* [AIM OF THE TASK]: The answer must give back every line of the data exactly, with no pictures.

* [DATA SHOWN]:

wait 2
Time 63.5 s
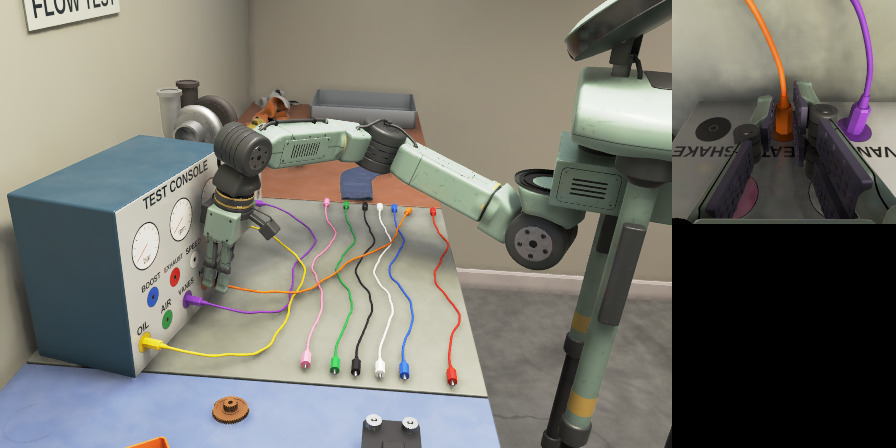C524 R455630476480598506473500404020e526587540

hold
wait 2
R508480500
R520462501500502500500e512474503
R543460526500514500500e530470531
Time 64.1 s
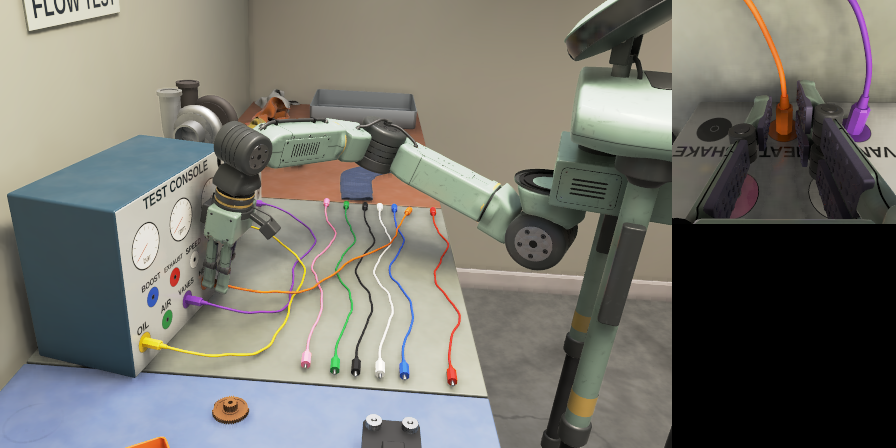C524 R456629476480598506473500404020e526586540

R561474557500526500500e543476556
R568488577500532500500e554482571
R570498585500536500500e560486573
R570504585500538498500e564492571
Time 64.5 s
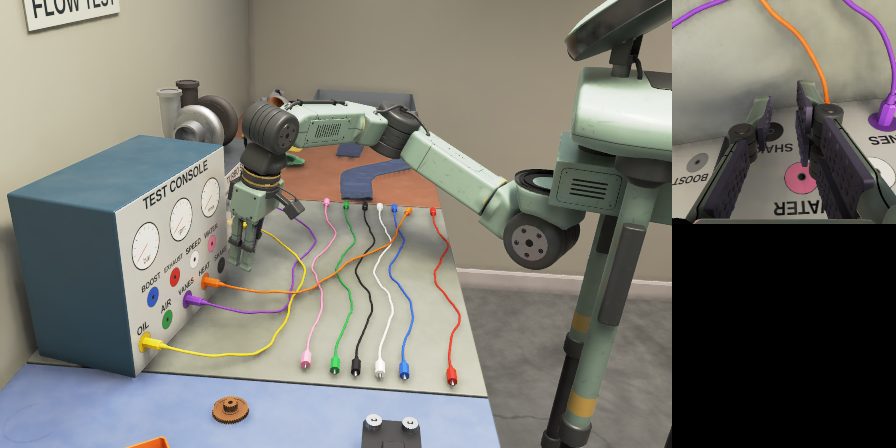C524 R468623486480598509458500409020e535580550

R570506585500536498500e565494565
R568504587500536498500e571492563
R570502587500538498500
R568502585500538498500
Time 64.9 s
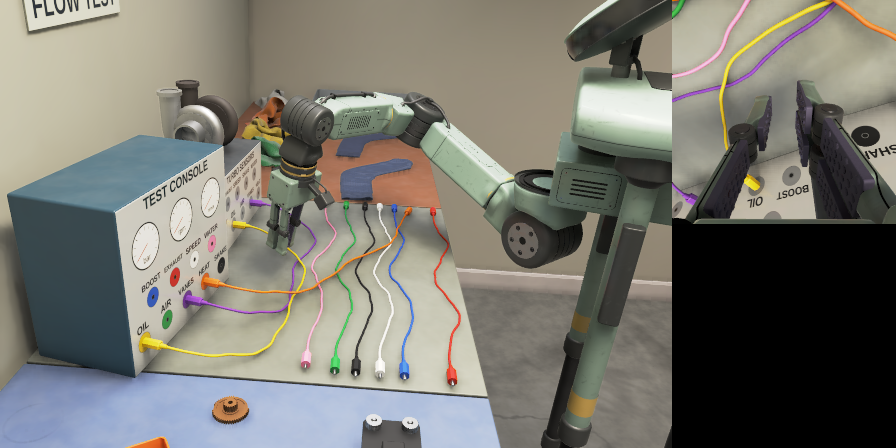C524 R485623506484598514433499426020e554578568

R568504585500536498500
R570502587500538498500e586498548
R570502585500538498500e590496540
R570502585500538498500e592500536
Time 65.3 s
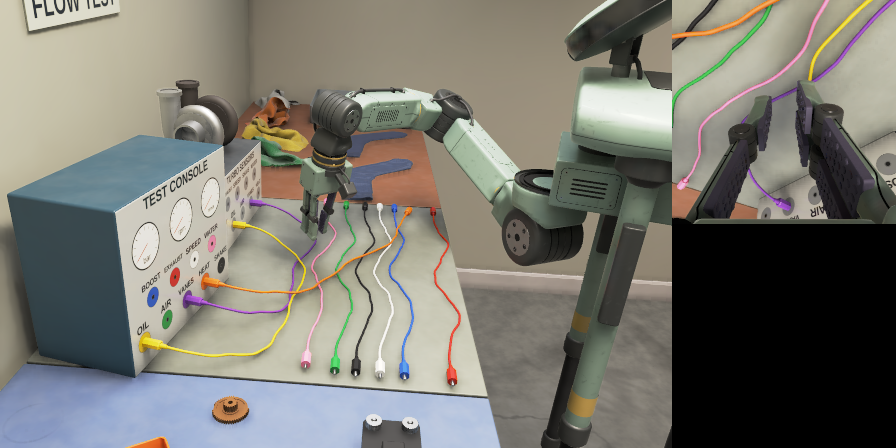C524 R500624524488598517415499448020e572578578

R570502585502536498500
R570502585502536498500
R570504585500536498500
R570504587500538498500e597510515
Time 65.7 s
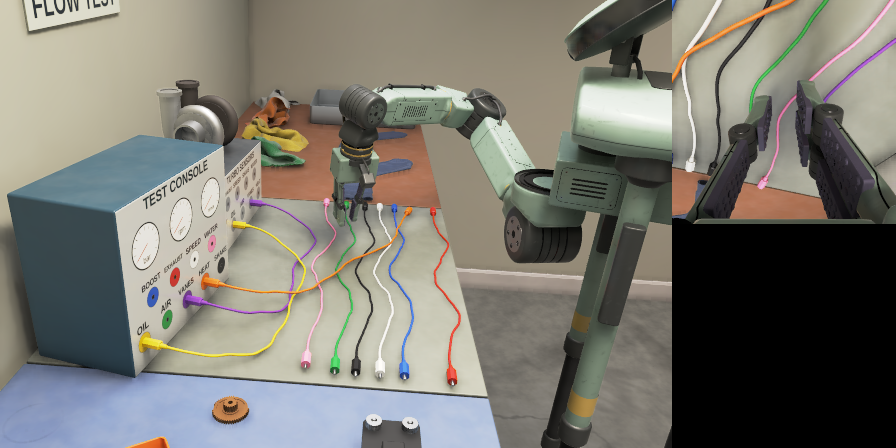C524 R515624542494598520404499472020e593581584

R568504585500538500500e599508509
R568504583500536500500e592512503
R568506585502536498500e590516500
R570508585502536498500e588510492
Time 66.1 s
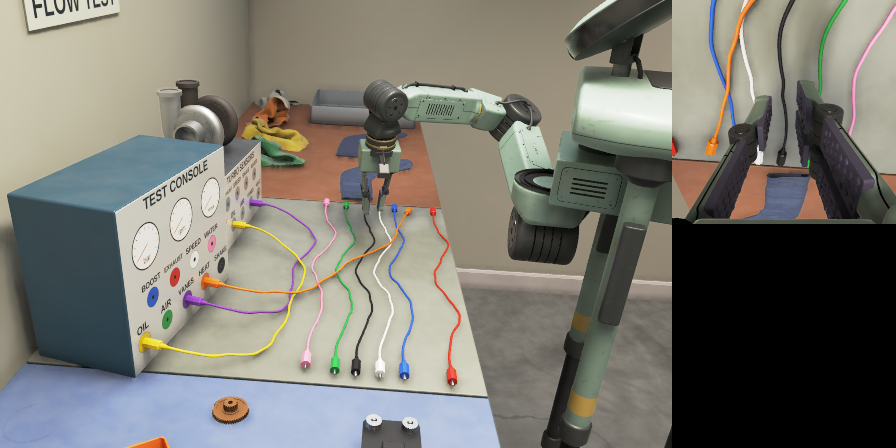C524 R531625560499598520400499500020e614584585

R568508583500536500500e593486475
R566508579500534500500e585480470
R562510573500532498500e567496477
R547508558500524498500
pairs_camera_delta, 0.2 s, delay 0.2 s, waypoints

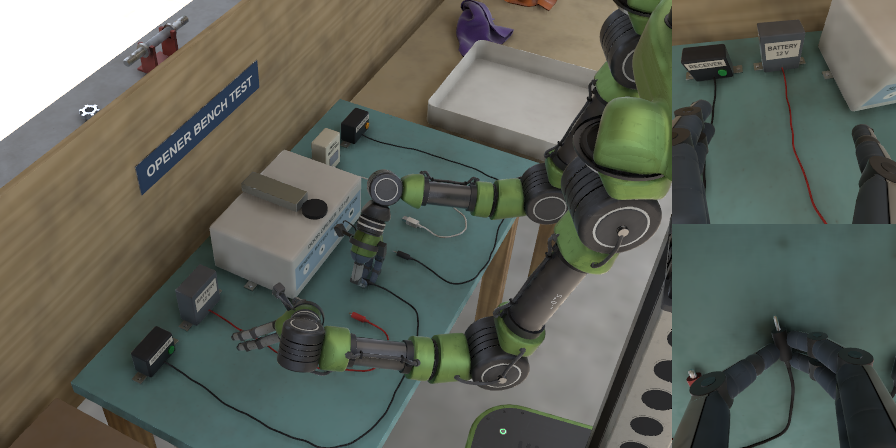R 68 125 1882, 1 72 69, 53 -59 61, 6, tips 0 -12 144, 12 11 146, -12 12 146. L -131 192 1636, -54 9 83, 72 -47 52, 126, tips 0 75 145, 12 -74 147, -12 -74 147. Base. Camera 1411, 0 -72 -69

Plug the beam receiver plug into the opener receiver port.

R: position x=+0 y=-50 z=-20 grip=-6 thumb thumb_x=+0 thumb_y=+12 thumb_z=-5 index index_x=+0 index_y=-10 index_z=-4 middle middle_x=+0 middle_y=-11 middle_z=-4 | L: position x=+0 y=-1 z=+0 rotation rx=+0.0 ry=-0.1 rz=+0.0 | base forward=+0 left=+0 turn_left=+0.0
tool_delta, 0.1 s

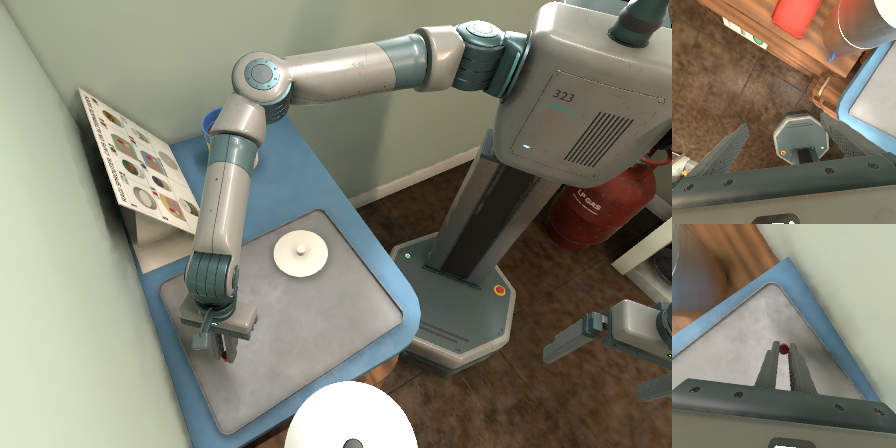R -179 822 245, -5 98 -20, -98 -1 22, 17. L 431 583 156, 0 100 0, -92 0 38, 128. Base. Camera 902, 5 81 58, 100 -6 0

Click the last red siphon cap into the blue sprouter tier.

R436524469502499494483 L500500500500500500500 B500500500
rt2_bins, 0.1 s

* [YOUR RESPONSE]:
wait 2
Time 63.5 s
C524 R455630476480598506473500404020e526587540

hold
wait 2
R508480500
R520462501500502500500e512474503
R543460526500514500500e530470531
Time 64.1 s
C524 R456629476480598506473500404020e526586540

R561474557500526500500e543476556
R568488577500532500500e554482571
R570498585500536500500e560486573
R570504585500538498500e564492571
Time 64.5 s
C524 R468623486480598509458500409020e535580550

R570506585500536498500e565494565
R568504587500536498500e571492563
R570502587500538498500
R568502585500538498500
Time 64.9 s
C524 R485623506484598514433499426020e554578568

R568504585500536498500
R570502587500538498500e586498548
R570502585500538498500e590496540
R570502585500538498500e592500536
Time 65.3 s
C524 R500624524488598517415499448020e572578578

R570502585502536498500
R570502585502536498500
R570504585500536498500
R570504587500538498500e597510515
Time 65.7 s
C524 R515624542494598520404499472020e593581584

R568504585500538500500e599508509
R568504583500536500500e592512503
R568506585502536498500e590516500
R570508585502536498500e588510492
Time 66.1 s
C524 R531625560499598520400499500020e614584585

R568508583500536500500e593486475
R566508579500534500500e585480470
R562510573500532498500e567496477
R547508558500524498500
pairs_camera_delta, 0.2 s, delay 0.2 s, waypoints

R 68 125 1882, 1 72 69, 53 -59 61, 6, tips 0 -12 144, 12 11 146, -12 12 146. L -131 192 1636, -54 9 83, 72 -47 52, 126, tips 0 75 145, 12 -74 147, -12 -74 147. Base. Camera 1411, 0 -72 -69

Plug the beam receiver plug into the opener receiver port.

R: position x=+0 y=-50 z=-20 grip=-6 thumb thumb_x=+0 thumb_y=+12 thumb_z=-5 index index_x=+0 index_y=-10 index_z=-4 middle middle_x=+0 middle_y=-11 middle_z=-4 | L: position x=+0 y=-1 z=+0 rotation rx=+0.0 ry=-0.1 rz=+0.0 | base forward=+0 left=+0 turn_left=+0.0
tool_delta, 0.1 s

R -179 822 245, -5 98 -20, -98 -1 22, 17. L 431 583 156, 0 100 0, -92 0 38, 128. Base. Camera 902, 5 81 58, 100 -6 0

Click the last red siphon cap into the blue sprouter tier.

R436524469502499494483 L500500500500500500500 B500500500
rt2_bins, 0.1 s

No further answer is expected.